User impact if declined: Turn will not be accessible via a pref in FF22.  Extra effort and risk doing other uplifts in Aurora and Beta 22.

Testing completed (on m-c, etc.): on m-c; being fuzzed by cdiehl since before it landed.  So far pretty clean.  We're working with releng on getting them to add a TURN server to our test setup; we've stood up our own TURN server on EC2 and are setting up some continuous integration builds since the mochitests/etc can't test it.

Risk to taking this patch (and alternatives if risky): Low since the majority of the changes (those not shared by ICE) will be disabled by by default.  ICE changes are generally being covered by existing tests and our continuous integration, though coverage will be better once we get STUN & TURN support in test.

String or IDL/UUID changes made by this patch: none

Comment 27

[bhavana bajaj [:bajaj]]

(In reply to Randell Jesup [:jesup] from comment #26)
> Comment on attachment 734303 [details] [diff] [review]
> Rewrite TURN stack to match RFC 5766.
> 
> NOTE: We're planning to land TURN with a pref that turns it off by default. 
> Since the changes cover a number of other parts we may need to modify,
> landing this in Aurora will greatly minimize the risk and effort to uplift
> any bugfixes from 23, now or when 22 gets to beta.  It also means that
> people using 22 can try it out (and if it survives largely bug-free, we
> might end up recommending it to people).
> 
> This will need to be taken with the front-end patches for TURN support and
> adding the pref from bug 855769
> 
> [Approval Request Comment]
> Bug caused by (feature/regressing bug #): n/a
> 
> User impact if declined: Turn will not be accessible via a pref in FF22. 
> Extra effort and risk doing other uplifts in Aurora and Beta 22.
> 
> Testing completed (on m-c, etc.): on m-c; being fuzzed by cdiehl since
> before it landed.  So far pretty clean.  We're working with releng on
> getting them to add a TURN server to our test setup; we've stood up our own
> TURN server on EC2 and are setting up some continuous integration builds
> since the mochitests/etc can't test it.
> 
> Risk to taking this patch (and alternatives if risky): Low since the
> majority of the changes (those not shared by ICE) will be disabled by by
> default.  ICE changes are generally being covered by existing tests and our
> continuous integration, though coverage will be better once we get STUN &
> TURN support in test.
> 
> String or IDL/UUID changes made by this patch: none

Spoke, offline with :jesup on this as we had risk concerns around uplifting such a huge patch on aurora as its quite uncommon that we do take such a change . Wanted to check what our alternative less riskier options could be here and be sure we understand risk of uplift divergence vs the risk of regression.We may consider uplift only if it is less risk and want to be sure its the case here.

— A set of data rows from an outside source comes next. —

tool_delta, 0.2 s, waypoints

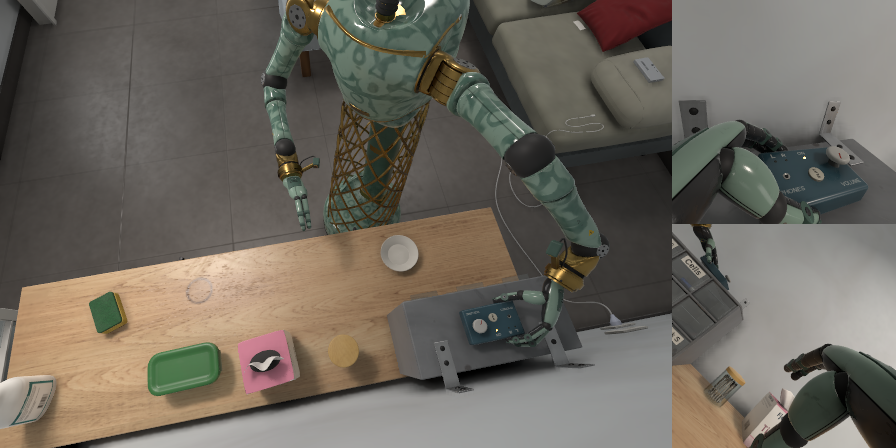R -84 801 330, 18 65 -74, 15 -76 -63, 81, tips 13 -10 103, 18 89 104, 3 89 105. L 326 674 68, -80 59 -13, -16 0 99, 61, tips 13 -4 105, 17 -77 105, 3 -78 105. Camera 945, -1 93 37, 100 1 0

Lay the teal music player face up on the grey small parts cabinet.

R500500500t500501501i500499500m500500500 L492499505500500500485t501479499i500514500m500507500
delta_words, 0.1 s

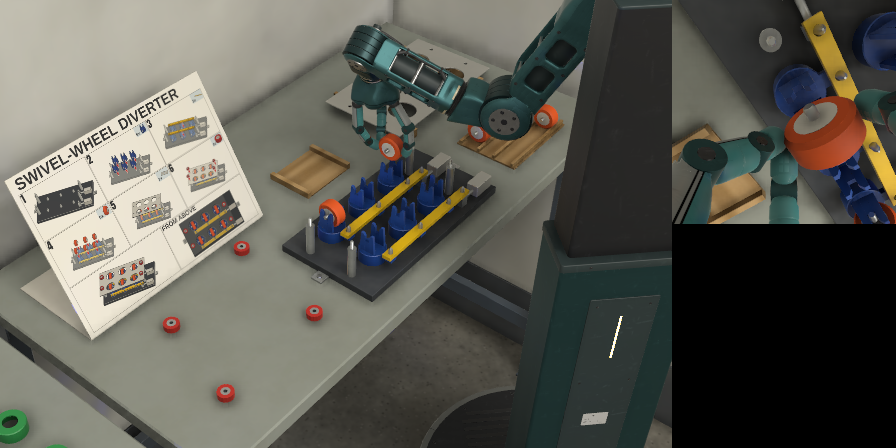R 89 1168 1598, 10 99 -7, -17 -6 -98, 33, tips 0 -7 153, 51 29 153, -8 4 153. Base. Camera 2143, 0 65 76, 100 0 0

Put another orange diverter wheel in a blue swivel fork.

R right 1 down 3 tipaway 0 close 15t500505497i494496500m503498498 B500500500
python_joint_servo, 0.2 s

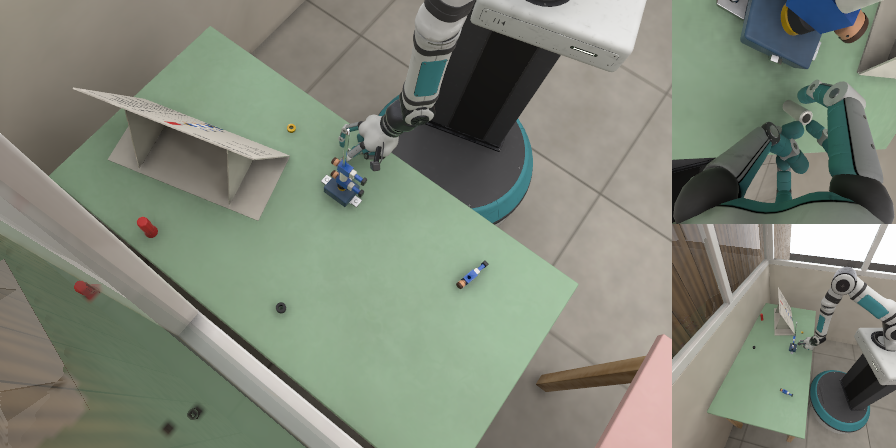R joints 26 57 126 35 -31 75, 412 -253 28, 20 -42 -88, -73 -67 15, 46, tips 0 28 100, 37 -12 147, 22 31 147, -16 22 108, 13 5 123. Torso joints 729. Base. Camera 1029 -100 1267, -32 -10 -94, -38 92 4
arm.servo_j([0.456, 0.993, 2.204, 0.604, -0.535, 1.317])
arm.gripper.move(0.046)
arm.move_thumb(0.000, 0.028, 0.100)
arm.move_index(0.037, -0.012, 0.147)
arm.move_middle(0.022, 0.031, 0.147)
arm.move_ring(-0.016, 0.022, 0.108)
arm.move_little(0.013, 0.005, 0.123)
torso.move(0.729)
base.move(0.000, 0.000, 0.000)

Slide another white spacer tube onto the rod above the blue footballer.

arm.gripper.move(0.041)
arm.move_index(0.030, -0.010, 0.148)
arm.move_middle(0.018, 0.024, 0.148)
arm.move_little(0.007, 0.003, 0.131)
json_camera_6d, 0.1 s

:jesup is going to follow-up with :ekr,:abr for alternatives or address our concern's here.

Comment 28

[Eric Rescorla (:ekr)]

Small clarification that probably doesn't change the situation: the WebRTC Ad Hoc CI system already tests TURN.

Comment 29

[Alex Keybl [:akeybl]]

Comment on attachment 734303 [details] [diff] [review]
Rewrite TURN stack to match RFC 5766.

Spoke with jesup - at this point, risk caused by divergence is not greater than risk of critical regression.